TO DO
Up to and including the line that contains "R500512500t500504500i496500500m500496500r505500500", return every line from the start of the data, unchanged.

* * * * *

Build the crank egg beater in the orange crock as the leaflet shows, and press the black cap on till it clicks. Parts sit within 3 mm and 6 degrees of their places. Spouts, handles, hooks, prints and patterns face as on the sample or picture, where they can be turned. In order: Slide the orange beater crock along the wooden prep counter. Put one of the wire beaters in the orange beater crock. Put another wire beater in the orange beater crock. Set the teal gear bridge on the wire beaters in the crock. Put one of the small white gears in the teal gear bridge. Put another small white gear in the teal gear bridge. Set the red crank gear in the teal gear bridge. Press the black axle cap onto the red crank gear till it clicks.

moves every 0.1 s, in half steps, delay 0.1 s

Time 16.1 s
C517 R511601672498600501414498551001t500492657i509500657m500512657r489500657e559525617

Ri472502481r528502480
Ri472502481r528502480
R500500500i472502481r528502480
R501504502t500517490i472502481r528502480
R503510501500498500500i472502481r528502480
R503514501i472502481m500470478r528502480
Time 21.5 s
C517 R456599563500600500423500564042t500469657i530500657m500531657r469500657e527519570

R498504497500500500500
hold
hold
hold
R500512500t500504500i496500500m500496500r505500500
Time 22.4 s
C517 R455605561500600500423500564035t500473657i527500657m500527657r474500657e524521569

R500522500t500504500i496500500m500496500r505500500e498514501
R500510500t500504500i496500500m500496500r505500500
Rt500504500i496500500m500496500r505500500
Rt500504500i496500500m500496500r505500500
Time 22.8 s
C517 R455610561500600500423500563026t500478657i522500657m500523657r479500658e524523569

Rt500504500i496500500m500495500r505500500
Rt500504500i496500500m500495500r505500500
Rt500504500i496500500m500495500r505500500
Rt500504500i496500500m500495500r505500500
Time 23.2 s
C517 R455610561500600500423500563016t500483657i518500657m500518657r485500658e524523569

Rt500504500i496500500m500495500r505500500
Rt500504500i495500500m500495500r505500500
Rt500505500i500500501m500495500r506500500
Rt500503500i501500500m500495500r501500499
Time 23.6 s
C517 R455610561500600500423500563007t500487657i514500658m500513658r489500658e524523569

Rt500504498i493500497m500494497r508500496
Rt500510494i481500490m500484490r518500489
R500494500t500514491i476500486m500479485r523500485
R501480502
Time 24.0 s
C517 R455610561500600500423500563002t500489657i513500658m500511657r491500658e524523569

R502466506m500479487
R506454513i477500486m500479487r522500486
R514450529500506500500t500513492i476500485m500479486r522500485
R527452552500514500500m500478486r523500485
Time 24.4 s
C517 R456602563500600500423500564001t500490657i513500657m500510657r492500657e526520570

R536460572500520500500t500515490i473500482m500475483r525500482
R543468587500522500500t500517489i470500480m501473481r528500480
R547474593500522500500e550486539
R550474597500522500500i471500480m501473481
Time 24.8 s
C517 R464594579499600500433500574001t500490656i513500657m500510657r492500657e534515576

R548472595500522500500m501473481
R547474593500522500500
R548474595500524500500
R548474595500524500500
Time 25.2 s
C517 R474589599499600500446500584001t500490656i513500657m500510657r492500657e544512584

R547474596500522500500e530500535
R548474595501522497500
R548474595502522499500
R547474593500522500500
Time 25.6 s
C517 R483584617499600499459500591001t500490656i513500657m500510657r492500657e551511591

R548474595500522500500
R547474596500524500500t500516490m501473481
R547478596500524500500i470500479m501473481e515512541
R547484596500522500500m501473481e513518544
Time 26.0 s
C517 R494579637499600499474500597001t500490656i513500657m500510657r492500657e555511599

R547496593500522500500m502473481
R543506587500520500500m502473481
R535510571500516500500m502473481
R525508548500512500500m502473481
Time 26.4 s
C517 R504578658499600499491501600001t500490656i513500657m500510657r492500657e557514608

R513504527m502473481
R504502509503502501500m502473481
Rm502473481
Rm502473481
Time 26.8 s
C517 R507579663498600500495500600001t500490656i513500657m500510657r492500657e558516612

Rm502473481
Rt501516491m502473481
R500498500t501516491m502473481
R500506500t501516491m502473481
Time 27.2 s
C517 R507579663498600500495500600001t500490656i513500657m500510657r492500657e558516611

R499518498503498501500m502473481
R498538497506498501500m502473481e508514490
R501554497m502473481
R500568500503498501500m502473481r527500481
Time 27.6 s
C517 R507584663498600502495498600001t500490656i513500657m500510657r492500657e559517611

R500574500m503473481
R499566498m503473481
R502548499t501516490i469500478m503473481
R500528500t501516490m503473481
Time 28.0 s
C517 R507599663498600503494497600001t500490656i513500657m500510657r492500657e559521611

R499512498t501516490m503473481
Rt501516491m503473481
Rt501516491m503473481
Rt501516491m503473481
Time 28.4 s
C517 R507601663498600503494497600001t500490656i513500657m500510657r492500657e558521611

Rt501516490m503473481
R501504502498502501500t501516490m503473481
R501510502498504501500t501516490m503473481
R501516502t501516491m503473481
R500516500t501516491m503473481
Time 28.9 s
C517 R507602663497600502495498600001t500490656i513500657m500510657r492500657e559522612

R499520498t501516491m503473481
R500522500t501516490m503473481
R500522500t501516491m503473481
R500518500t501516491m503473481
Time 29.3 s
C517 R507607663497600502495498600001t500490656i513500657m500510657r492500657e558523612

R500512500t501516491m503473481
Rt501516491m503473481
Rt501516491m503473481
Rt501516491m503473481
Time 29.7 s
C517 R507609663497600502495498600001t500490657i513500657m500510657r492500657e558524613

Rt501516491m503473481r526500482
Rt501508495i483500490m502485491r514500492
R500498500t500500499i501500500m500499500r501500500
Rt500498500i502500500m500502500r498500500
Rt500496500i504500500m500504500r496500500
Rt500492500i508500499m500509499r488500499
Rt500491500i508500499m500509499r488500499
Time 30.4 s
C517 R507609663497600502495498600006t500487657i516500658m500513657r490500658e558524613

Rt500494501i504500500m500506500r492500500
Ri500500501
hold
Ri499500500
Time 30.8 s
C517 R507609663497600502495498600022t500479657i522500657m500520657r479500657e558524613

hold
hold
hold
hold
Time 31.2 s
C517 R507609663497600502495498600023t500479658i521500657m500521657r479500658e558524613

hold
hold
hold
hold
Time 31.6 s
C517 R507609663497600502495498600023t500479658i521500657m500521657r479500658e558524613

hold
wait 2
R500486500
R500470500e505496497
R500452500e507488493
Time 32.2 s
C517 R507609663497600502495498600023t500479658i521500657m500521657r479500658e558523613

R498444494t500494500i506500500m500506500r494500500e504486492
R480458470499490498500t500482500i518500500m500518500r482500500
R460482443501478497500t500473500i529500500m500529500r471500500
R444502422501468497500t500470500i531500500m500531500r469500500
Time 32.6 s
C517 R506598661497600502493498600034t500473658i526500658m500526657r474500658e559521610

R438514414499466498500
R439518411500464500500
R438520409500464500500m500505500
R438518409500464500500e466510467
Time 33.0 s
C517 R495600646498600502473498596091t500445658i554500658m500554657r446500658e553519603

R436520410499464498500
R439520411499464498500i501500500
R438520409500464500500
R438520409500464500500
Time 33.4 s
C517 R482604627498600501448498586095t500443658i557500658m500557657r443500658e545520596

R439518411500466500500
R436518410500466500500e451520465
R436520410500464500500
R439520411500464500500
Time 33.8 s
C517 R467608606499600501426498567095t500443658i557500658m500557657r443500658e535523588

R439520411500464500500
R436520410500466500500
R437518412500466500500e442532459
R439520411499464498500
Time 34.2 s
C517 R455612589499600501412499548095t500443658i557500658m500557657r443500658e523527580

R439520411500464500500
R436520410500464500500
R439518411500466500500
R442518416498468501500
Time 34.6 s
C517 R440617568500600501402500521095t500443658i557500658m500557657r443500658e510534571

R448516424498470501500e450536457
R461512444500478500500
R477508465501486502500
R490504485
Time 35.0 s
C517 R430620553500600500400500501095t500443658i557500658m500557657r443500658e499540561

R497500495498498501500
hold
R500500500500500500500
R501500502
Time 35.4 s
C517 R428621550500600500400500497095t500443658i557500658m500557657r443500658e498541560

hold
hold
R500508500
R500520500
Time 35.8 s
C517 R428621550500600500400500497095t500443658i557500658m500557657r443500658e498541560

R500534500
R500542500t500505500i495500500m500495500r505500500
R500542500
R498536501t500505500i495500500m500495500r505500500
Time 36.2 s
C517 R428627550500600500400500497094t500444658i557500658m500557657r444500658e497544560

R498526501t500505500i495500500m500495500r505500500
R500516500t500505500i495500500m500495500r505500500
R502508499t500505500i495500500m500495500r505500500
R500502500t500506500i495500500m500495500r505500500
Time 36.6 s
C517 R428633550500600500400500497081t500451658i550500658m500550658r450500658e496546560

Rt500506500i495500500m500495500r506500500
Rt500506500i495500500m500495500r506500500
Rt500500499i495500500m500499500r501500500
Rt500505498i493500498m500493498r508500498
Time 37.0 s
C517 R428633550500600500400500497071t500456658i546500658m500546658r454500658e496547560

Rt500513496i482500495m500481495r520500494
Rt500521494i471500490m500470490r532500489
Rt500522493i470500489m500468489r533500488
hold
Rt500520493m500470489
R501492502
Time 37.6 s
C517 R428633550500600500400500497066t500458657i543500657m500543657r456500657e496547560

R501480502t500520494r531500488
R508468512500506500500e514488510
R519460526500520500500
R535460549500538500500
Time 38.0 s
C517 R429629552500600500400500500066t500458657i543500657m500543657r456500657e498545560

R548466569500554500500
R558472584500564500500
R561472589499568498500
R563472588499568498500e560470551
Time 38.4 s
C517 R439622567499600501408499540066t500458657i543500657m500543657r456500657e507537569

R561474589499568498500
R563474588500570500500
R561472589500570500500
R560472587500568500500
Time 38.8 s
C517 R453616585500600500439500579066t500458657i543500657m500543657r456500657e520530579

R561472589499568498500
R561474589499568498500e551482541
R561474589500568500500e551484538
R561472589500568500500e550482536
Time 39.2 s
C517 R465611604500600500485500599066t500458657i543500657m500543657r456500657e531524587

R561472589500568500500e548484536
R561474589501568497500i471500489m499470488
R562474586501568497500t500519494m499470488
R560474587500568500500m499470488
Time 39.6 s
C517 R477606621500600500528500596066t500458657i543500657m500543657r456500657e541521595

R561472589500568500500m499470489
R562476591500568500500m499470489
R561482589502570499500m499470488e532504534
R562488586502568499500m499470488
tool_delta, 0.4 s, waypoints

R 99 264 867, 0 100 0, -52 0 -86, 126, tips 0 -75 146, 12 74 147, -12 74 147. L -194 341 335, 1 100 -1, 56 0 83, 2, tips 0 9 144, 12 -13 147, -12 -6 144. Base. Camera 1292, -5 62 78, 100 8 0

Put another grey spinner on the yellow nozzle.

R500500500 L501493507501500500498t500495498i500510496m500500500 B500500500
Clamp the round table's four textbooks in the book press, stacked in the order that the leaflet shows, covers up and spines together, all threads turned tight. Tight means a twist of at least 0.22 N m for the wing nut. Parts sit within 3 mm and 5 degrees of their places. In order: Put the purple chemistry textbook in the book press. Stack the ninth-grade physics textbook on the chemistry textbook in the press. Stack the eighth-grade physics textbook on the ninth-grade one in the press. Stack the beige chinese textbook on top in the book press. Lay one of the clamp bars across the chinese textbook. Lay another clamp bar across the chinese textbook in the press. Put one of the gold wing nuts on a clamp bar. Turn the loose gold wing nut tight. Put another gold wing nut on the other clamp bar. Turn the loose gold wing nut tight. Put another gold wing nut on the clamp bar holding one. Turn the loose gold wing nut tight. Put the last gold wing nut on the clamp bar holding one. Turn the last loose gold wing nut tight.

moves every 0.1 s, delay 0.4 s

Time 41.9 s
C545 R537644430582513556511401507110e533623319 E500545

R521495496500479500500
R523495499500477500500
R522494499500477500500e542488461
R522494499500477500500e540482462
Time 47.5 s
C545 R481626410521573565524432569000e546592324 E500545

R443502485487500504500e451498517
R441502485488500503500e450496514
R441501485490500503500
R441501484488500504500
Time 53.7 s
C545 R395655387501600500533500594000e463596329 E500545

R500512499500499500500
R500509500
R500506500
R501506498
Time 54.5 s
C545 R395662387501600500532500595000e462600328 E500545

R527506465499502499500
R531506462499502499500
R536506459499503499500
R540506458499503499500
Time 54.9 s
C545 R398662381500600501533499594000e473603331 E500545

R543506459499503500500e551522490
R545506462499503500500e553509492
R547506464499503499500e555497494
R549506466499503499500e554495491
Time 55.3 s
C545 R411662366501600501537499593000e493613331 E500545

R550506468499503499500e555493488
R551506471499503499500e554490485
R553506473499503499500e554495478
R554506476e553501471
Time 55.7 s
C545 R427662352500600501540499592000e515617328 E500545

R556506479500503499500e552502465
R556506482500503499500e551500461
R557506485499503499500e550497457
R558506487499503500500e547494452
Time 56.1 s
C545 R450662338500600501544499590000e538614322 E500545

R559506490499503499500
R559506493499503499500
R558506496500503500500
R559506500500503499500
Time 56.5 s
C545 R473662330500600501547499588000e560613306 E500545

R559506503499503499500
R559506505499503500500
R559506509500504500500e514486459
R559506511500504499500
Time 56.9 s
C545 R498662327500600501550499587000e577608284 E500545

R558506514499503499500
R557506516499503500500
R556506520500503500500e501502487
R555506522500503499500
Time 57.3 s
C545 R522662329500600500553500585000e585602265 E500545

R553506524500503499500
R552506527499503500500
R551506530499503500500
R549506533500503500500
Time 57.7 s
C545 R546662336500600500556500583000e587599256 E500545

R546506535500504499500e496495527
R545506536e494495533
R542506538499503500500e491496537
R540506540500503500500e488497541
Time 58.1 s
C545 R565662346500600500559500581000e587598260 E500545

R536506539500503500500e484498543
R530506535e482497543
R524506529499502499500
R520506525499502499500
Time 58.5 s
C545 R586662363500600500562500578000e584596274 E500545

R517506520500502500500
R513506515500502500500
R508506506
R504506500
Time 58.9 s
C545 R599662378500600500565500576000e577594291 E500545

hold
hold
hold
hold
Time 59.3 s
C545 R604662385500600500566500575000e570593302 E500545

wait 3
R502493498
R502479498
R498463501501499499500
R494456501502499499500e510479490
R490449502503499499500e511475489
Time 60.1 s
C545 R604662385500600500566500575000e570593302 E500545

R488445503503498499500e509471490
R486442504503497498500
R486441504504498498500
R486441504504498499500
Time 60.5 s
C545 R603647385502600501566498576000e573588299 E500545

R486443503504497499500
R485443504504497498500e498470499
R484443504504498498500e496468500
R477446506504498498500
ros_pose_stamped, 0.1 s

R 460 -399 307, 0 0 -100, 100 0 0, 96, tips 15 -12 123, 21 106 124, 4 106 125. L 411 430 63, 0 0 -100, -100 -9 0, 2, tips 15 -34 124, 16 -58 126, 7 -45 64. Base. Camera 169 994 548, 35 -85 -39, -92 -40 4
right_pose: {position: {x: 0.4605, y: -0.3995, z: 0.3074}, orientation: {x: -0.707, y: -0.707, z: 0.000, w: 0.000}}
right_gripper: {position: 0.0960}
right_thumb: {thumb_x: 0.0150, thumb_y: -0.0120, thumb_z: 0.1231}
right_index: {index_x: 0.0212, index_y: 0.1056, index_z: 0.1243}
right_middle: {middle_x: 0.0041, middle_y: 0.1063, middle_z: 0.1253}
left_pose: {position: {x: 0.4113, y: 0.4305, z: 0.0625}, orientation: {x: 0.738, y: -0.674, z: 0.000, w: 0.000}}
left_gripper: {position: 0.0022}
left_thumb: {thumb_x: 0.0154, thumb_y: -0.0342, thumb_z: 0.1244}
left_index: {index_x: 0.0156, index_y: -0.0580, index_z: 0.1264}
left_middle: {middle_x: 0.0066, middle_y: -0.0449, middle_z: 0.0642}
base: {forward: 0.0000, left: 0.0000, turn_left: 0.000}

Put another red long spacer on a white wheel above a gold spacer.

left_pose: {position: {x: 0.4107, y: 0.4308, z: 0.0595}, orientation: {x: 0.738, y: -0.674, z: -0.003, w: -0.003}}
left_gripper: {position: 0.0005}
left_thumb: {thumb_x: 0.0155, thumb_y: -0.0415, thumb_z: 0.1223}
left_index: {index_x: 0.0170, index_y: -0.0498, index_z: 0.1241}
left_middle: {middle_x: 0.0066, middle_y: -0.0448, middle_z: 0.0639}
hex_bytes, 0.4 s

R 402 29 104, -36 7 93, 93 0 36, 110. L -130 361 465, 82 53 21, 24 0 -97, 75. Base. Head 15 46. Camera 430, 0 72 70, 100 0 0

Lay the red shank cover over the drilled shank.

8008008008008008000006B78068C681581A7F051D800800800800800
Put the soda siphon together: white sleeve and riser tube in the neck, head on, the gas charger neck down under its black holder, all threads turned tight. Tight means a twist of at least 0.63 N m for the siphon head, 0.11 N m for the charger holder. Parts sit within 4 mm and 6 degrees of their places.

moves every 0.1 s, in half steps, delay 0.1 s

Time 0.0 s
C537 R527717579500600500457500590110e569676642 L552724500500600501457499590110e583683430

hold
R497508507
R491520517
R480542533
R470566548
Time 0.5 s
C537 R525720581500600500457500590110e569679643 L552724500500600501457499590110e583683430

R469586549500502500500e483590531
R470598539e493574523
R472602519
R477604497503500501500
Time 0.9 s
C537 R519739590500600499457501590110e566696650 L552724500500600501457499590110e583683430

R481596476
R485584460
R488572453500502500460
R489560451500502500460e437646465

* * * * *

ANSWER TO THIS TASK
Build the crank egg beater in the orange crock as the leaflet shows, and press the black cap on till it clicks. Parts sit within 3 mm and 6 degrees of their places. Spouts, handles, hooks, prints and patterns face as on the sample or picture, where they can be turned. In order: Slide the orange beater crock along the wooden prep counter. Put one of the wire beaters in the orange beater crock. Put another wire beater in the orange beater crock. Set the teal gear bridge on the wire beaters in the crock. Put one of the small white gears in the teal gear bridge. Put another small white gear in the teal gear bridge. Set the red crank gear in the teal gear bridge. Press the black axle cap onto the red crank gear till it clicks.

moves every 0.1 s, in half steps, delay 0.1 s

Time 16.1 s
C517 R511601672498600501414498551001t500492657i509500657m500512657r489500657e559525617

Ri472502481r528502480
Ri472502481r528502480
R500500500i472502481r528502480
R501504502t500517490i472502481r528502480
R503510501500498500500i472502481r528502480
R503514501i472502481m500470478r528502480
Time 21.5 s
C517 R456599563500600500423500564042t500469657i530500657m500531657r469500657e527519570

R498504497500500500500
hold
hold
hold
R500512500t500504500i496500500m500496500r505500500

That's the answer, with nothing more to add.